Define an artifact model like a dataclass:

from dataclasses import dataclass
from artigraph import ArtifactModel


@dataclass
class MyDataModel(ArtifactModel, version=1):
    some_value: int
    another_value: str

You can then save to, and load from, the database:

model = MyDataModel(some_value=42, another_value="hello")
artifact_id = await model.save(label="my-data-model")
assert await MyDataModel.load(artifact_id) == model

You may specify external storage or custom serializers for model fields.

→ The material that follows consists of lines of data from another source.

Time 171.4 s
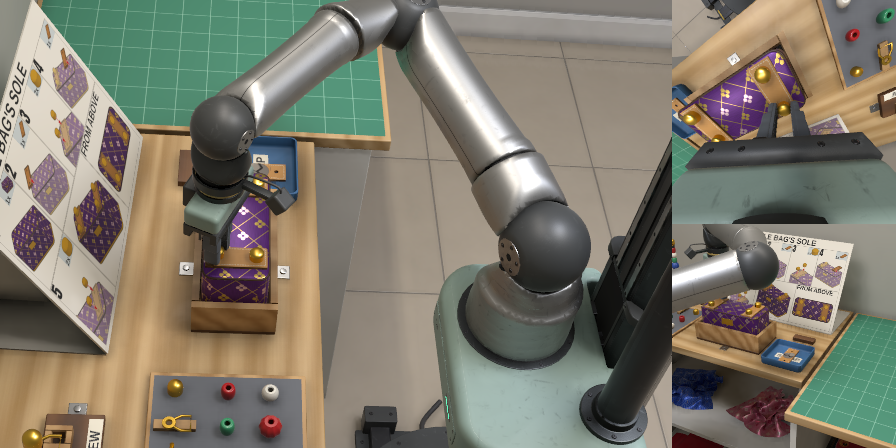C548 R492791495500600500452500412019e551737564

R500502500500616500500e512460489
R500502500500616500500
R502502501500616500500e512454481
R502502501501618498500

The code below shows how you might store a large Pandas DataFrame in S3:

import pandas as pd
from dataclasses import dataclass
from artigraph.storage import register_storage
from artigraph.storage.aws import S3Storage
from artigraph.serializer.pandas import pandas_serializer
from artigraph import ArtifactModel, artifact_field

s3_bucket = S3Storage("my-bucket").register()


@dataclass
class MyDataModel(ArtifactModel, version=1):
    some_value: int
    another_value: str
    large_value: pd.DataFrame = artifact_field(storage=s3_bucket, serializer=pandas_serializer)


model = MyDataModel(some_value=42, another_value="hello", large_value=pd.DataFrame({"a": [1, 2, 3]}))
artifact_id = await model.save(label="my-data-model")

Default storage and serializers for all fields on a model can be specified with a config:

from dataclasses import dataclass
from artigraph import ArtifactModel, ArtifactModelConfig, artifact_field


@dataclass
class MyDataModel(
    ArtifactModel,
    version=1,
    config=ArtifactModelConfig(
        default_field_storage=s3_bucket,
        default_field_serializer=pandas_serializer,
    )
):
    ...

Nesting Artifact Models

Artifact models can be nested within each other.

from dataclasses import dataclass


@dataclass
class MyDataModel(ArtifactModel, version=1):
    some_value: int
    nested_value: MyDataModel | None = None


model = MyDataModel(some_value=42, nested_value=MyDataModel(some_value=43))
artifact_id = await model.save(label="my-data-model")
assert await MyDataModel.load(artifact_id) == model

You can also do this with an ArtifactMapping or ArtifactSequence:

from dataclasses import dataclass, field


@dataclass
class MyDataModel(ArtifactModel, version=1):
    some_value: int
    nested_map: ArtifactMapping[str, MyDataModel] = field(default_factory=ArtifactMapping)
    nested_seq: ArtifactSequence[MyDataModel] = field(default_factory=ArtifactSequence)


model = MyDataModel(
    some_value=42,
    nested_map=ArtifactMapping(a=MyDataModel(some_value=43)),
    nested_seq=ArtifactSequence([MyDataModel(some_value=44)])
)
artifact_id = await model.save(label="my-data-model")
assert await MyDataModel.load(artifact_id) == model

Runs

A run allows you to group a collection of artifacts that were produced together:

from artigraph import Run, RunManager

run = Run(node_parent_id=None)
async with RunManager(run) as manager:
    await manager.save_artifact("my-data-model", MyDataModel(...))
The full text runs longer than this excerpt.